Y después, todo esto.
En nuestra mesa del café El Cairo nos autoproclamamos La mesa de los Galanes, pero en realidad… éramos una mesa de saldos. Nos reuníamos para hablar al pedo… No triunfé en el fútbol por dos razones: mi pierna derecha y mi pierna izquierda. Fui un precursor de la deserción escolar: Sarmiento aparece siempre con el ceño fruncido, como si me acusara. En este momento me acordé del Gordo Soriano. ¿Cómo se fue a morir? ¿Cómo nos hizo esa cagada? ¿Por qué se mueren más los buenos que los malos?

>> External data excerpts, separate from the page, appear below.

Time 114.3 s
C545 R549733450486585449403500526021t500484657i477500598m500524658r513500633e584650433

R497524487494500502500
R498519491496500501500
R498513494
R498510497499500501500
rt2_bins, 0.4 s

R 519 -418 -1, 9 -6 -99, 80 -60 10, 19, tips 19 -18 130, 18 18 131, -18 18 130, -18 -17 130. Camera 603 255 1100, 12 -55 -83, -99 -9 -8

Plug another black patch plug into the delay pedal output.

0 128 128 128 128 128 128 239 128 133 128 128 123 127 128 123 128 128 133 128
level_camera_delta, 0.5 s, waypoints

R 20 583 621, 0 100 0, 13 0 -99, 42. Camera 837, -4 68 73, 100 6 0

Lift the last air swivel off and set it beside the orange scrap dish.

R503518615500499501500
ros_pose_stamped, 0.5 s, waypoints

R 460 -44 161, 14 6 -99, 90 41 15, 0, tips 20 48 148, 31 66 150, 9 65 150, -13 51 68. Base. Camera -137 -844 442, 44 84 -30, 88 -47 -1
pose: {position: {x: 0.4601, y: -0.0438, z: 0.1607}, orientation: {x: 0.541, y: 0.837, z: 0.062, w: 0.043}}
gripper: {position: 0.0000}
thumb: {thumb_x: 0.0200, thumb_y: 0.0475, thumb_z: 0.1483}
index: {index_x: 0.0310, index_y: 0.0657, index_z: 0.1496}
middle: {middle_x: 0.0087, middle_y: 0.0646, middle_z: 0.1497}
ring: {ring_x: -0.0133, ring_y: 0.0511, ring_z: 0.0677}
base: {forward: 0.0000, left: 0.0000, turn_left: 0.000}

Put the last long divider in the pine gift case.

(Terrible premonición, pienso ahora, a las cuatro de la tarde del viernes 20, cuando ya no está).

Debe ser porque los malos son más. Si empiezo a nombrarlos, no te alcanzan dos ediciones de la revista… Y a uno de los más buenos –¿querés creer–, no lo conocí: el Negro Olmedo. Otro: Woody Allen. Fui a verlo en Nueva York, ¡Un genio! Pero mi inglés no me alcanzó para decírselo. Otros: Les Luthiers. Con ellos trabajo, y también chapeo. Imagináte. Voy a España, y allá piensan: “Si este trabaja con éstos, tan boludo no debe ser”. A todos ellos, ¡gracias! Porque, como dice Serrat, lo único importante de la vida es la risa. Estoy preocupado. Después del Congreso de Escritores de Cartagena y de la impresionante recepción que me hicieron en Rosario (a bordo de una autobomba, parecía Nicolino Locche), la gente me toca, me bendice, y si me descuido, me piden milagros. Tengo miedo de convertirme en el Gauchito Gil…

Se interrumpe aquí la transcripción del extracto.